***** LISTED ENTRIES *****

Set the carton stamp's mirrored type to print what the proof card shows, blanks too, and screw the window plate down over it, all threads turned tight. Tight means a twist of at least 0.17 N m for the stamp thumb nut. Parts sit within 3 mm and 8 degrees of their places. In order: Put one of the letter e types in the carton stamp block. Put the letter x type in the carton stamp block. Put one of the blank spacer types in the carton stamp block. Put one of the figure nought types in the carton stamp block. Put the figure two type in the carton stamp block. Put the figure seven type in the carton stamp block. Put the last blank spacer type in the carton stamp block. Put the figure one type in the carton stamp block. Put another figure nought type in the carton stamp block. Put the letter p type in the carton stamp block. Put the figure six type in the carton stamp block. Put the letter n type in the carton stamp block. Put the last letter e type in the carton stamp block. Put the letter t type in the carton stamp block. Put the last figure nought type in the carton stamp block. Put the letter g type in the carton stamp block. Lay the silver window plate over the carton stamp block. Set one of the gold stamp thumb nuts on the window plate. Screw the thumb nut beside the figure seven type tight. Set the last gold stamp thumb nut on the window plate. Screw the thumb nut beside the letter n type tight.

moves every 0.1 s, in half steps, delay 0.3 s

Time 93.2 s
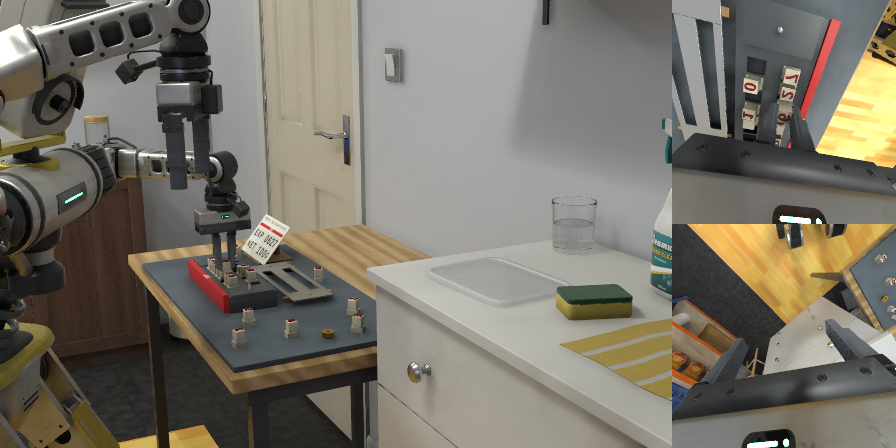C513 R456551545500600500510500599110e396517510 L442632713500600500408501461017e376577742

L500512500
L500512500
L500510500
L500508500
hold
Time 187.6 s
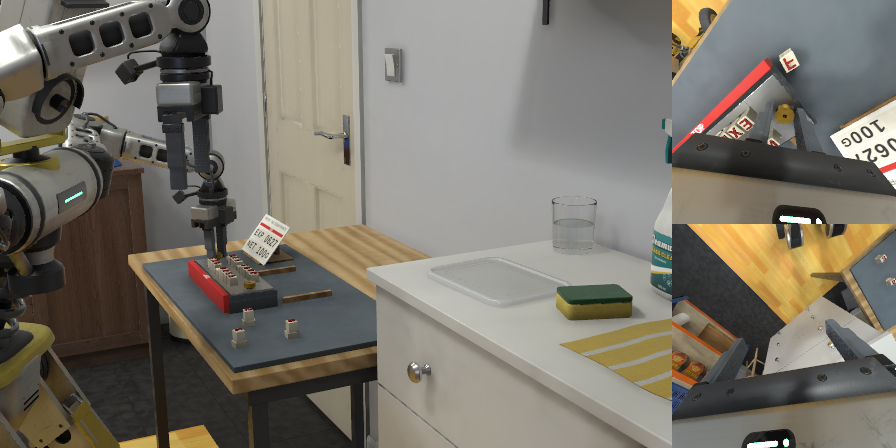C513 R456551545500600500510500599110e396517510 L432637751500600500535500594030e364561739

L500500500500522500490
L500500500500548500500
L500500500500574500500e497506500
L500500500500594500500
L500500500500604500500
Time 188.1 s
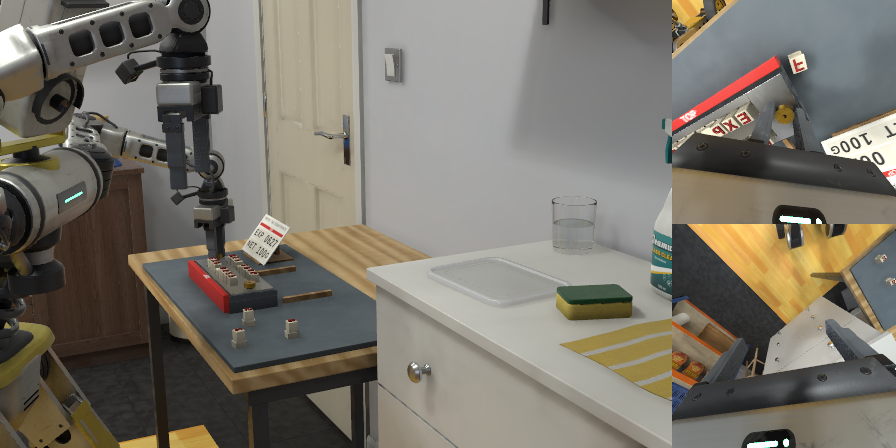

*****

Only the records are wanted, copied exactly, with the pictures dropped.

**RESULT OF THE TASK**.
Set the carton stamp's mirrored type to print what the proof card shows, blanks too, and screw the window plate down over it, all threads turned tight. Tight means a twist of at least 0.17 N m for the stamp thumb nut. Parts sit within 3 mm and 8 degrees of their places. In order: Put one of the letter e types in the carton stamp block. Put the letter x type in the carton stamp block. Put one of the blank spacer types in the carton stamp block. Put one of the figure nought types in the carton stamp block. Put the figure two type in the carton stamp block. Put the figure seven type in the carton stamp block. Put the last blank spacer type in the carton stamp block. Put the figure one type in the carton stamp block. Put another figure nought type in the carton stamp block. Put the letter p type in the carton stamp block. Put the figure six type in the carton stamp block. Put the letter n type in the carton stamp block. Put the last letter e type in the carton stamp block. Put the letter t type in the carton stamp block. Put the last figure nought type in the carton stamp block. Put the letter g type in the carton stamp block. Lay the silver window plate over the carton stamp block. Set one of the gold stamp thumb nuts on the window plate. Screw the thumb nut beside the figure seven type tight. Set the last gold stamp thumb nut on the window plate. Screw the thumb nut beside the letter n type tight.

moves every 0.1 s, in half steps, delay 0.3 s

Time 93.2 s
C513 R456551545500600500510500599110e396517510 L442632713500600500408501461017e376577742

L500512500
L500512500
L500510500
L500508500
hold
Time 187.6 s
C513 R456551545500600500510500599110e396517510 L432637751500600500535500594030e364561739

L500500500500522500490
L500500500500548500500
L500500500500574500500e497506500
L500500500500594500500
L500500500500604500500
Time 188.1 s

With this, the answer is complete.